Configure wlauth for UNIX security realms

The wlauth program runs setuid root. You need root permissions to modify the ownership and file attributes on the wlauth program and to set up the PAM configuration file for wlauth.

To set up the wlauth program for the UNIX security realm:

If WebLogic Server is installed on a network drive, copy the wlauth file to a file system on the computer that executes WebLogic Server, for example, the /usr/sbin directory. The wlauth file is in the weblogic/server/native/solaris/sparc directory.
As the root user, run the following commands to change the wlauth owner and permissions: # chown root wlauth # chmod +xs wlauth
Set up the PAM configuration for wlauth.
On Solaris, add the following lines to your /etc/pam.conf file:
```
# Setup for WebLogic authentication on Solaris machines  
#  
wlauth auth required      /usr/lib/security/pam_unix.so.1   
wlauth password required  /usr/lib/security/pam_unix.so.1   
wlauth account required   /usr/lib/security/pam_unix.so.1
```
On Linux, create a file called /etc/pam.d/wlauth containing the following:
```
#%PAM-1.0  
#  
# File name:  
# 
/etc/pam.d/wlauth   
#  
# If you do not use shadow passwords, delete "shadow".  
auth required     /lib/security/pam_pwdb.so shadow  
account required  /lib/security/pam_pwdb.so
```
Note: Omitshadow if you are not using shadow passwords.

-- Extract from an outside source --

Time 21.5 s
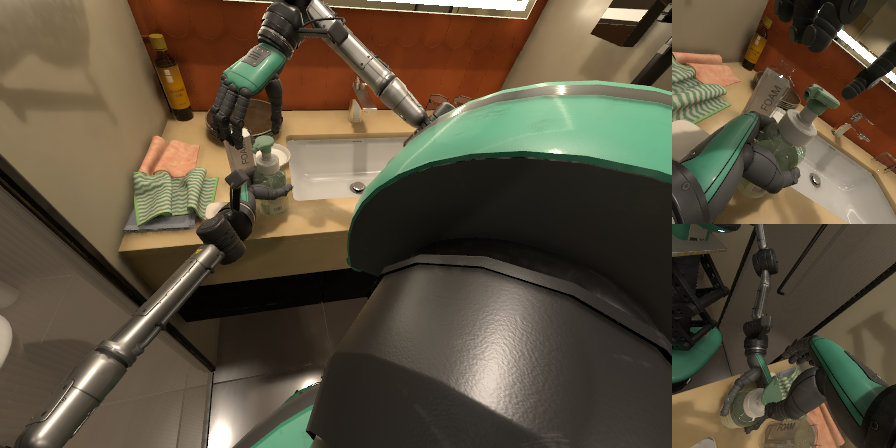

If wlauth is not in the WebLogic Server path or if you have given the program a name other than wlauth, you must add a Java command-line property when you start WebLogic Server. Edit the script you use to start WebLogic Server and add the following option after the java command:
```
-Dweblogic.security.unixrealm.authProgram=wlauth_prog
```
Replace wlauth_prog with the name of the wlauth program, including the full path if the program is not in the search path. Start WebLogic Server. If the wlauth program is in the WebLogic Server path and is named wlauth, this step is not needed.